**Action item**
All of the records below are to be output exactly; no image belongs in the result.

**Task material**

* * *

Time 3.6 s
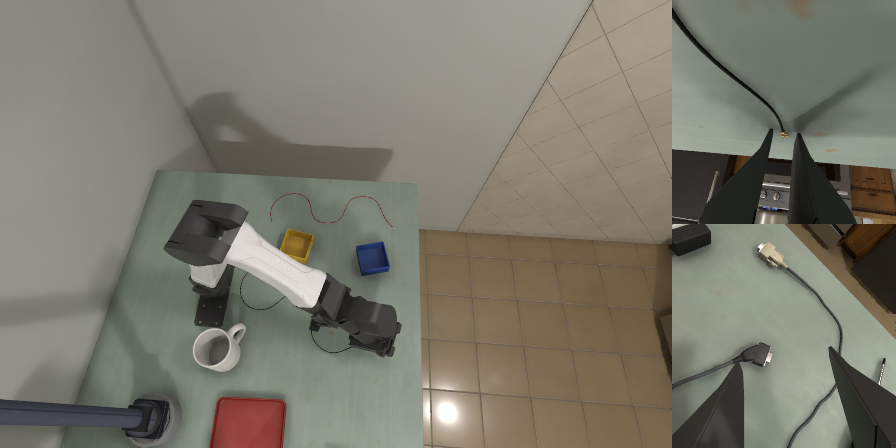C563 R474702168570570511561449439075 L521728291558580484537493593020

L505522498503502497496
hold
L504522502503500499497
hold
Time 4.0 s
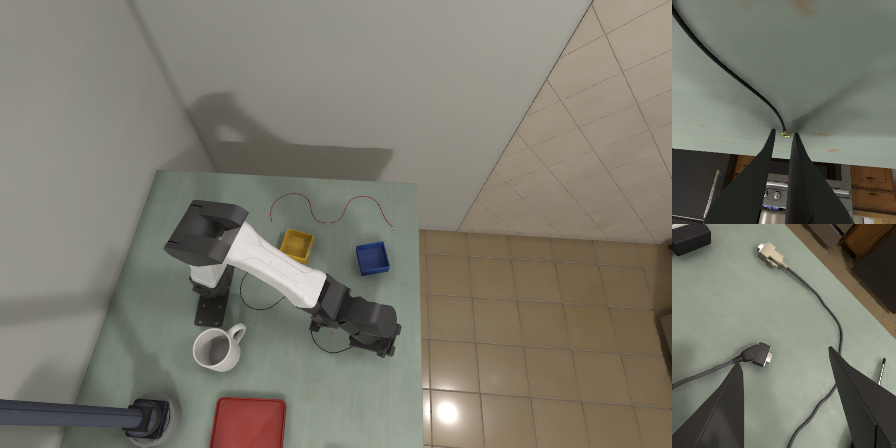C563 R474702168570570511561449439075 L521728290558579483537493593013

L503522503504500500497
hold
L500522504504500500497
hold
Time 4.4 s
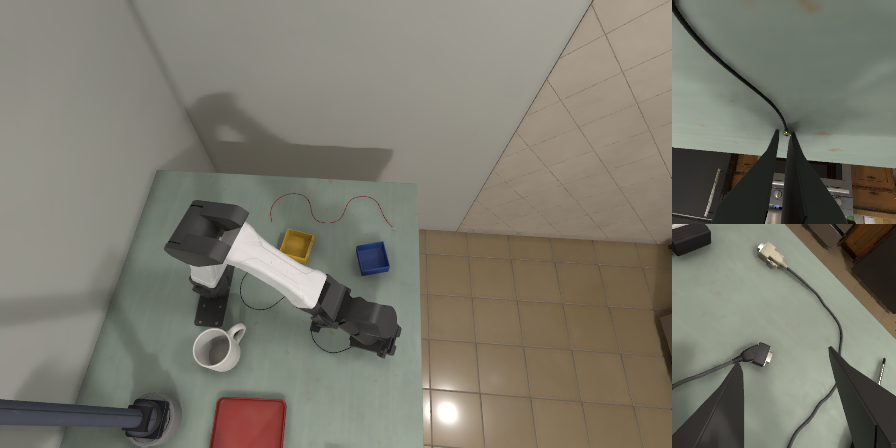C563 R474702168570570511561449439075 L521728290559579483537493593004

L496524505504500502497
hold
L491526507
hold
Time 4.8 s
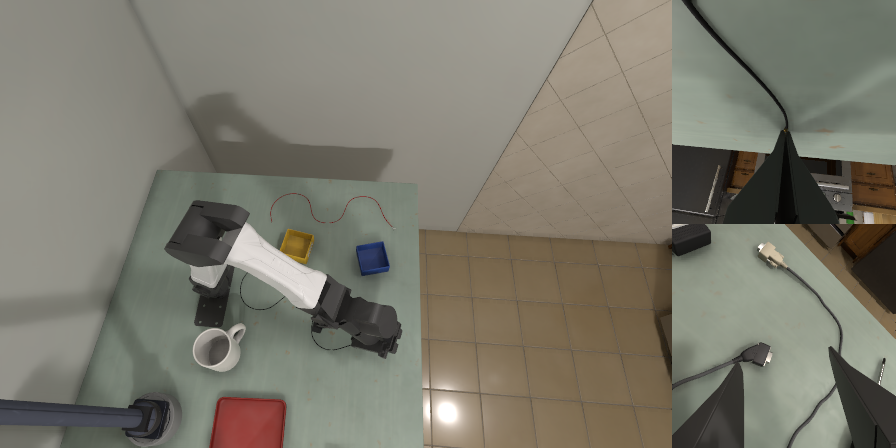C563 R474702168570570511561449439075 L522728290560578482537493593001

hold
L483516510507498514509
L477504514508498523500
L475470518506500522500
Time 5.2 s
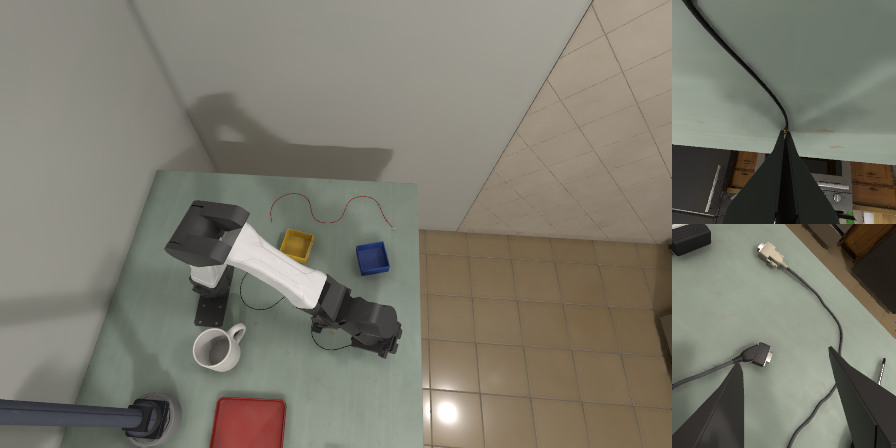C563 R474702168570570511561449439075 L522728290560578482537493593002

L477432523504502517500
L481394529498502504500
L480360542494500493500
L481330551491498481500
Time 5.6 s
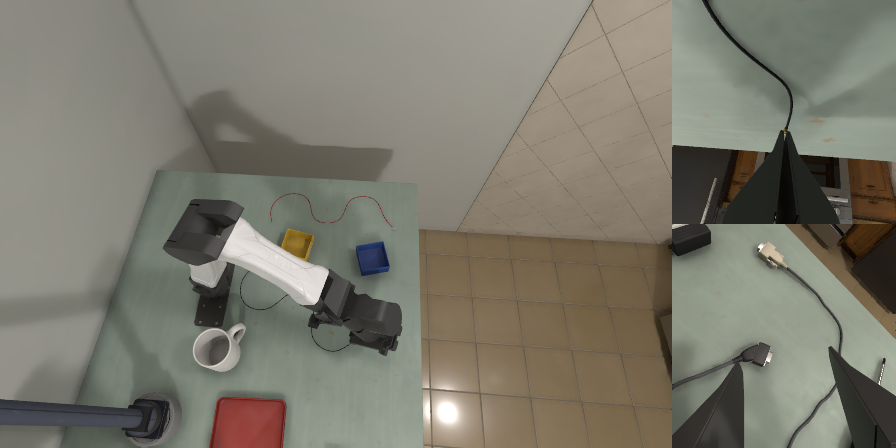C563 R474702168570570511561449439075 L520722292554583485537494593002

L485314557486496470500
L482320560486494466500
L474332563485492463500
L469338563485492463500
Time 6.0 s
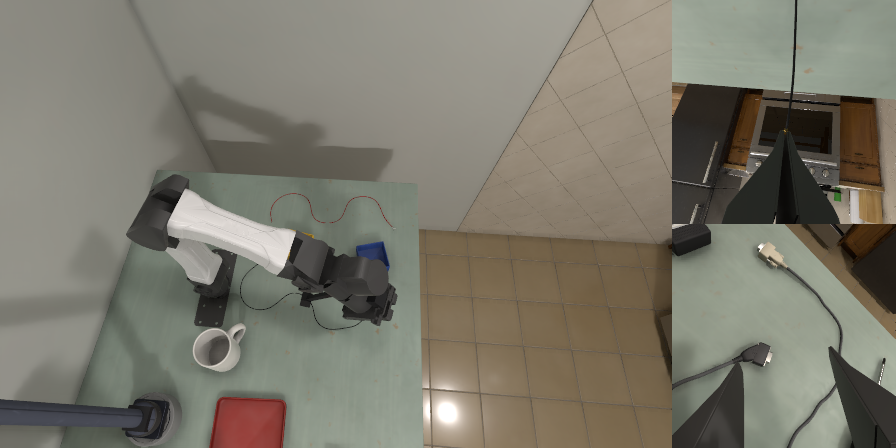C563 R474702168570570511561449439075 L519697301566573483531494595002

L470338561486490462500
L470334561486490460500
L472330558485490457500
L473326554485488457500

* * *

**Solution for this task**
Time 3.6 s
C563 R474702168570570511561449439075 L521728291558580484537493593020

L505522498503502497496
hold
L504522502503500499497
hold
Time 4.0 s
C563 R474702168570570511561449439075 L521728290558579483537493593013

L503522503504500500497
hold
L500522504504500500497
hold
Time 4.4 s
C563 R474702168570570511561449439075 L521728290559579483537493593004

L496524505504500502497
hold
L491526507
hold
Time 4.8 s
C563 R474702168570570511561449439075 L522728290560578482537493593001

hold
L483516510507498514509
L477504514508498523500
L475470518506500522500
Time 5.2 s
C563 R474702168570570511561449439075 L522728290560578482537493593002

L477432523504502517500
L481394529498502504500
L480360542494500493500
L481330551491498481500
Time 5.6 s
C563 R474702168570570511561449439075 L520722292554583485537494593002

L485314557486496470500
L482320560486494466500
L474332563485492463500
L469338563485492463500
Time 6.0 s
C563 R474702168570570511561449439075 L519697301566573483531494595002

L470338561486490462500
L470334561486490460500
L472330558485490457500
L473326554485488457500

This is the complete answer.